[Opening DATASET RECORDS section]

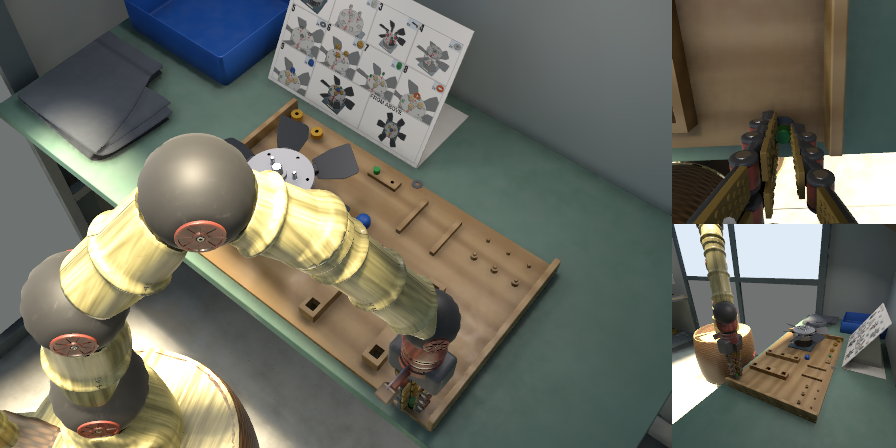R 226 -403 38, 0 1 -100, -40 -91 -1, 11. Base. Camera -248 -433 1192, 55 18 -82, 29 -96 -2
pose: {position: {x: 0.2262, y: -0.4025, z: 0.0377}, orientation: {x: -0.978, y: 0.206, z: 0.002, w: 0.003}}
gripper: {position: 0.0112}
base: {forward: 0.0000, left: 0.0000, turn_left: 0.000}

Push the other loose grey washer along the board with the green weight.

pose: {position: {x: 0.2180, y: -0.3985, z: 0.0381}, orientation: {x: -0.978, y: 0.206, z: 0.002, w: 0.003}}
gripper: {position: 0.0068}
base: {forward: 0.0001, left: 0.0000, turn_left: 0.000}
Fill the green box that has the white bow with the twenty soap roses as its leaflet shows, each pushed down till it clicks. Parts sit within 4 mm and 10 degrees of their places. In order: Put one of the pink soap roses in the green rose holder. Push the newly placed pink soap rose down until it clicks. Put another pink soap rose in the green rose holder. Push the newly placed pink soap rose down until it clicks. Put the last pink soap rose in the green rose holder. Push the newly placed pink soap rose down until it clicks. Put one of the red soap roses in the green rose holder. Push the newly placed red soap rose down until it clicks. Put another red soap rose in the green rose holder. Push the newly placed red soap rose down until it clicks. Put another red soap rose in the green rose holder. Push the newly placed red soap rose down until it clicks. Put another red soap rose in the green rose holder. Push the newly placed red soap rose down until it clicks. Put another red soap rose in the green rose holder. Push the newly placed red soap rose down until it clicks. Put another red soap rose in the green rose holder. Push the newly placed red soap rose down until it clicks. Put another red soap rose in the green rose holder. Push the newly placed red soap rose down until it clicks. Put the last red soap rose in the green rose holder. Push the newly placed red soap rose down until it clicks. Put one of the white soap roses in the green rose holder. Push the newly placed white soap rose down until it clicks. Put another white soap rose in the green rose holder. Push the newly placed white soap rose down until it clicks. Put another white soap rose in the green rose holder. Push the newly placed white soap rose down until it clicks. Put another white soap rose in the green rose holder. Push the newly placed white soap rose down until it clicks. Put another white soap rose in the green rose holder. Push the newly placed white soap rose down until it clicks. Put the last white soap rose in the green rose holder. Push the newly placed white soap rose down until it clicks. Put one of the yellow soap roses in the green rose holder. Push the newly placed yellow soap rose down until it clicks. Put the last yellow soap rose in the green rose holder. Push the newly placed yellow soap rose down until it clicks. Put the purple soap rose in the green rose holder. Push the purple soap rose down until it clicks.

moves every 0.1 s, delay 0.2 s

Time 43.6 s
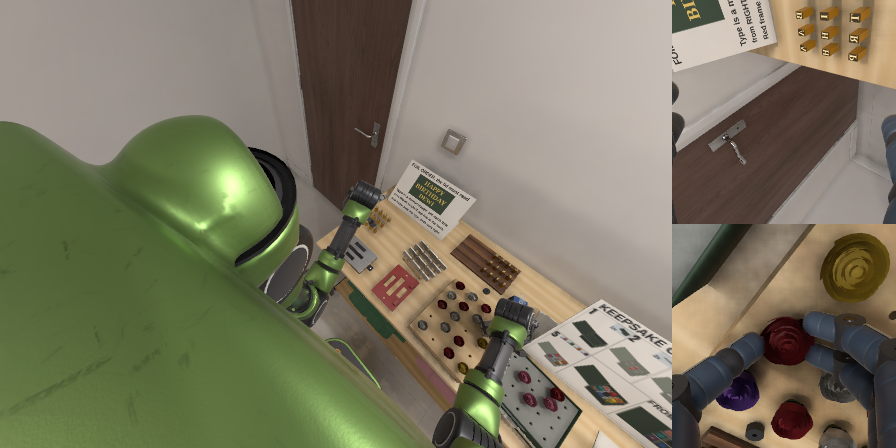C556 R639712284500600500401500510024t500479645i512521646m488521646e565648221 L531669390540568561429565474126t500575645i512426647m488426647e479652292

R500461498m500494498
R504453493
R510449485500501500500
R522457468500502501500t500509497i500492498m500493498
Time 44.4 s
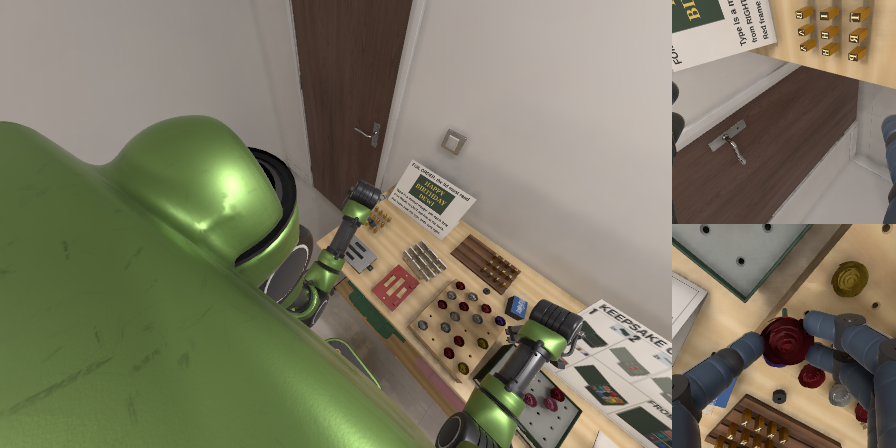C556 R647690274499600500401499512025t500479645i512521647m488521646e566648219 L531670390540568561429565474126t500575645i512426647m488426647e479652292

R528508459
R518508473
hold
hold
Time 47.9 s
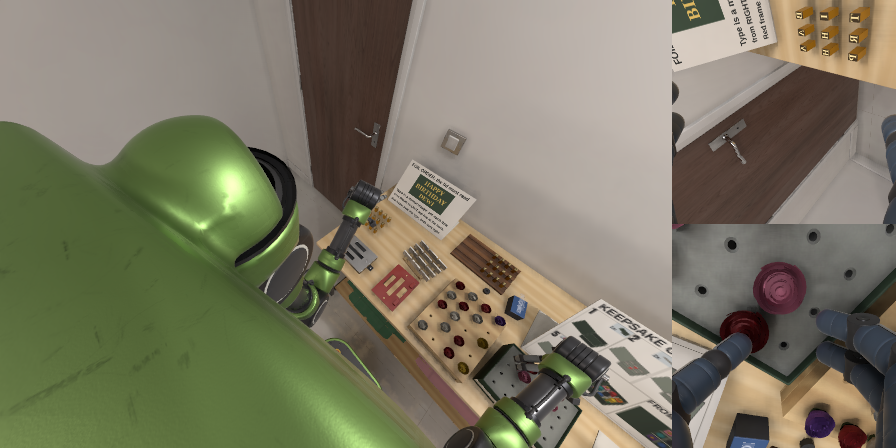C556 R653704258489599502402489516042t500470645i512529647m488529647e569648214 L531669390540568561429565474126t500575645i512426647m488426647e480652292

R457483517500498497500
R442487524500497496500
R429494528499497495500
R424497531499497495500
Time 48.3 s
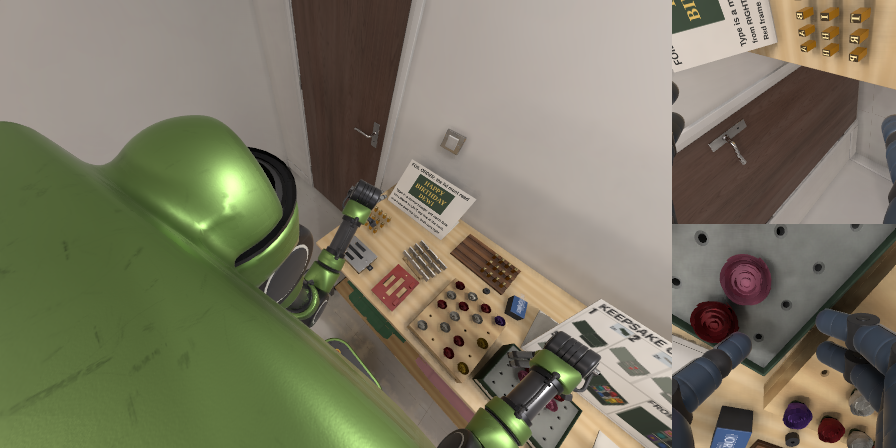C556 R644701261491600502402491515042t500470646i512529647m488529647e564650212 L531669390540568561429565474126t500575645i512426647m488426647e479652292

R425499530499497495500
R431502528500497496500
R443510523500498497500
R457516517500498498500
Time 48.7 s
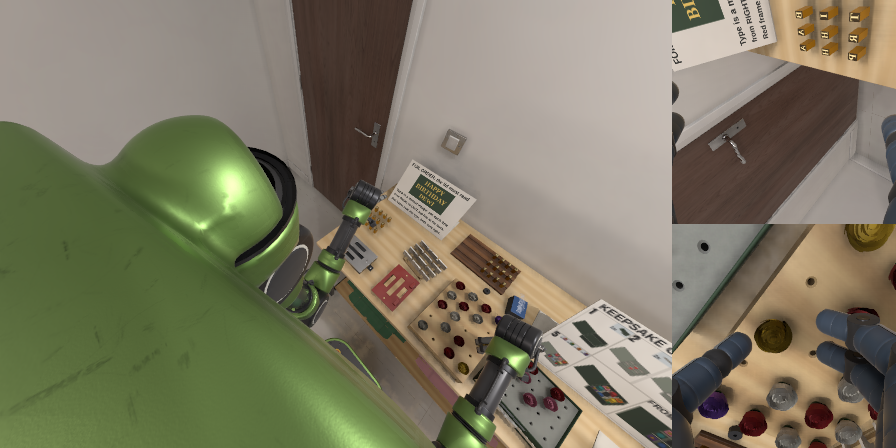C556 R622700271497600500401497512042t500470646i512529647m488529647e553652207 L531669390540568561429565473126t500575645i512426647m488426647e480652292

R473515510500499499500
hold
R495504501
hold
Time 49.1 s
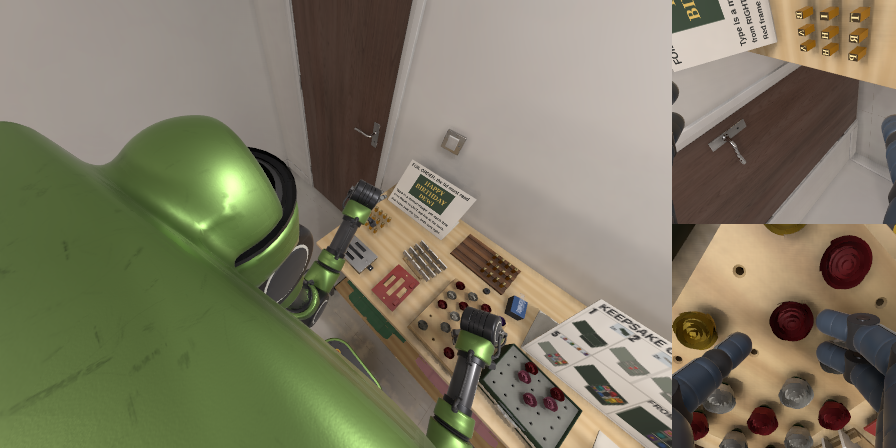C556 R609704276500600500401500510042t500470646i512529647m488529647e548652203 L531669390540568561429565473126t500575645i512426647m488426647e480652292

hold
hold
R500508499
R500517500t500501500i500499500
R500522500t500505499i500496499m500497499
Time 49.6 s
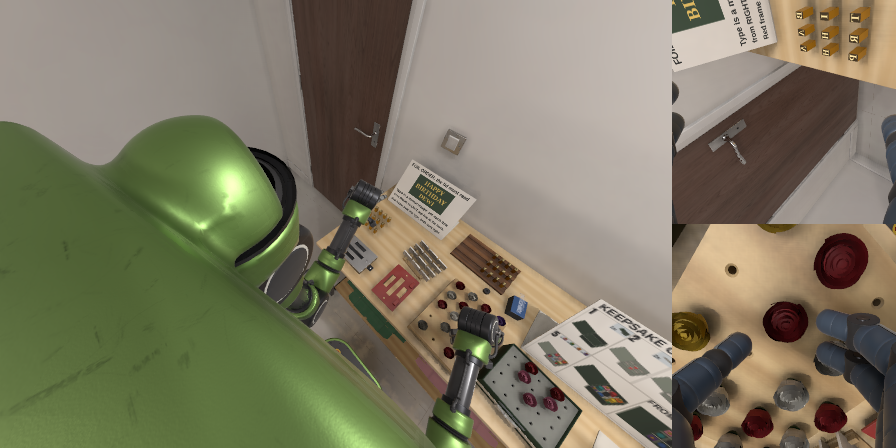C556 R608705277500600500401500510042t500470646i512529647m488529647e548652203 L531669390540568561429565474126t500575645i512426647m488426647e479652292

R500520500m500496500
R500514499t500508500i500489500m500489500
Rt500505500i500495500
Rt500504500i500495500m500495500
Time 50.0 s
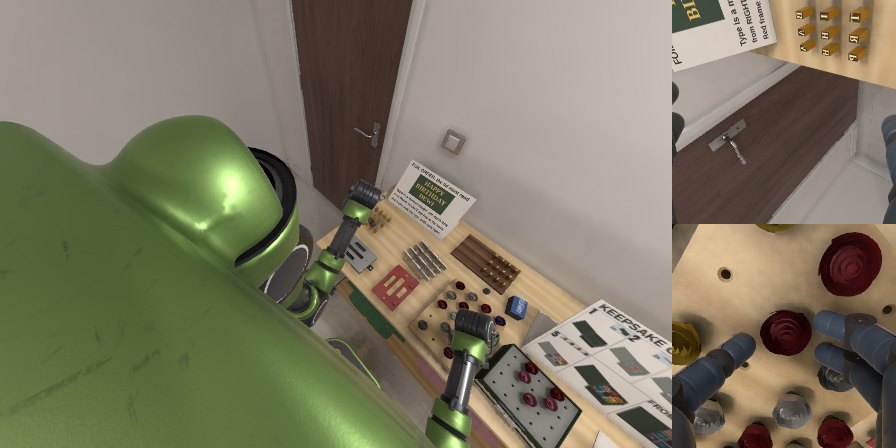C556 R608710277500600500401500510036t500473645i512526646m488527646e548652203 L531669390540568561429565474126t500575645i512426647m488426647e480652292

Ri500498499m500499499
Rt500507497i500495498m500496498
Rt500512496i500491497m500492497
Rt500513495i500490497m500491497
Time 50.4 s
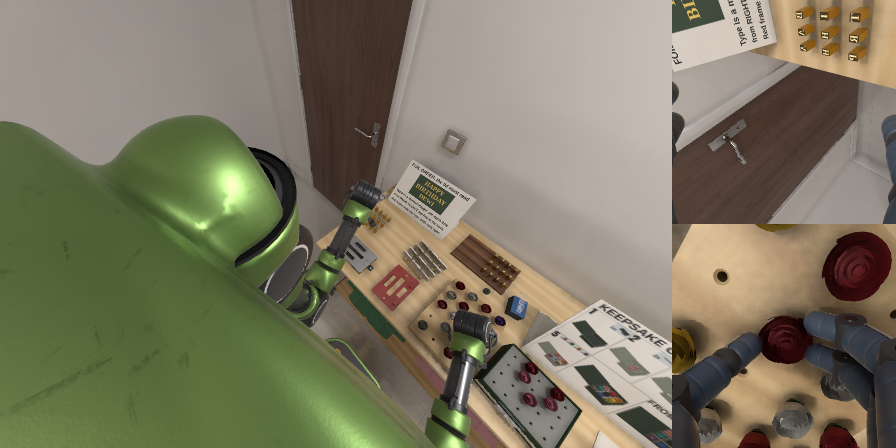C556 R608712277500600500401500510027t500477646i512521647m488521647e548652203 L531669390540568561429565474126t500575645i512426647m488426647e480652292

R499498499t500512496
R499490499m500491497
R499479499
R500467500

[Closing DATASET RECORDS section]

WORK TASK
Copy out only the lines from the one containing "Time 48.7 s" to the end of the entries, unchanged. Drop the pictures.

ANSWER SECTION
Time 48.7 s
C556 R622700271497600500401497512042t500470646i512529647m488529647e553652207 L531669390540568561429565473126t500575645i512426647m488426647e480652292

R473515510500499499500
hold
R495504501
hold
Time 49.1 s
C556 R609704276500600500401500510042t500470646i512529647m488529647e548652203 L531669390540568561429565473126t500575645i512426647m488426647e480652292

hold
hold
R500508499
R500517500t500501500i500499500
R500522500t500505499i500496499m500497499
Time 49.6 s
C556 R608705277500600500401500510042t500470646i512529647m488529647e548652203 L531669390540568561429565474126t500575645i512426647m488426647e479652292

R500520500m500496500
R500514499t500508500i500489500m500489500
Rt500505500i500495500
Rt500504500i500495500m500495500
Time 50.0 s
C556 R608710277500600500401500510036t500473645i512526646m488527646e548652203 L531669390540568561429565474126t500575645i512426647m488426647e480652292

Ri500498499m500499499
Rt500507497i500495498m500496498
Rt500512496i500491497m500492497
Rt500513495i500490497m500491497
Time 50.4 s
C556 R608712277500600500401500510027t500477646i512521647m488521647e548652203 L531669390540568561429565474126t500575645i512426647m488426647e480652292

R499498499t500512496
R499490499m500491497
R499479499
R500467500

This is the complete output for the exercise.